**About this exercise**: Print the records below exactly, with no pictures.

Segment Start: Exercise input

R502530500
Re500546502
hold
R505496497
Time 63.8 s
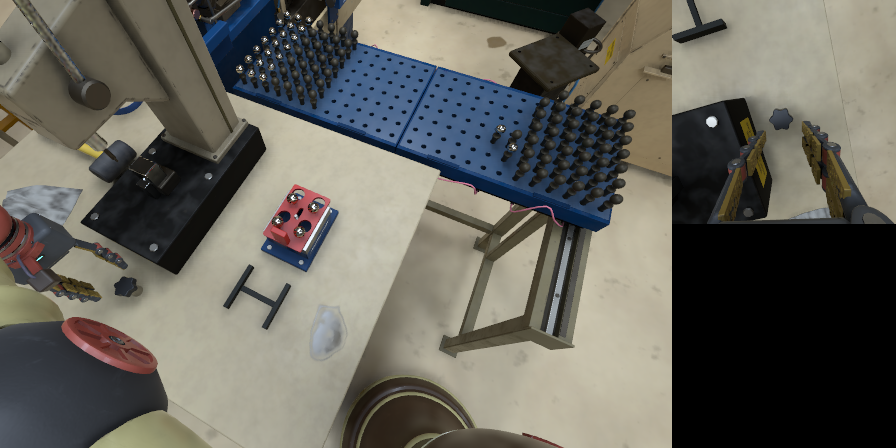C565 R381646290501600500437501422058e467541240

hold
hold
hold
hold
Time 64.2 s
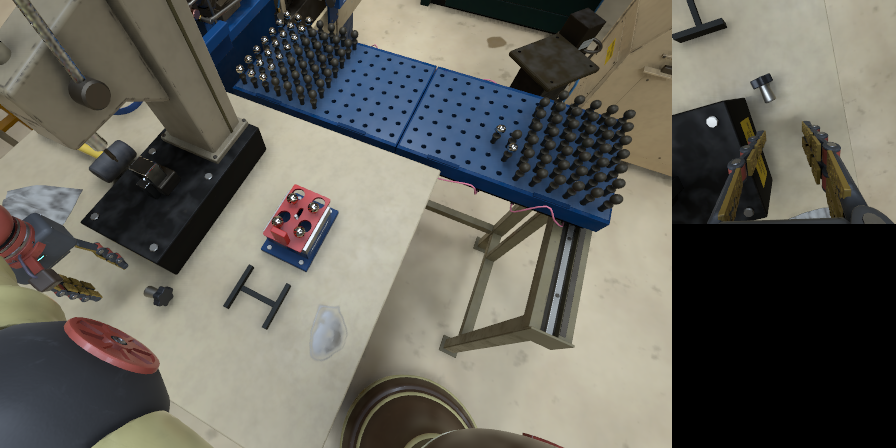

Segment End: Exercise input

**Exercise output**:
R502530500
Re500546502
hold
R505496497
Time 63.8 s
C565 R381646290501600500437501422058e467541240

hold
hold
hold
hold
Time 64.2 s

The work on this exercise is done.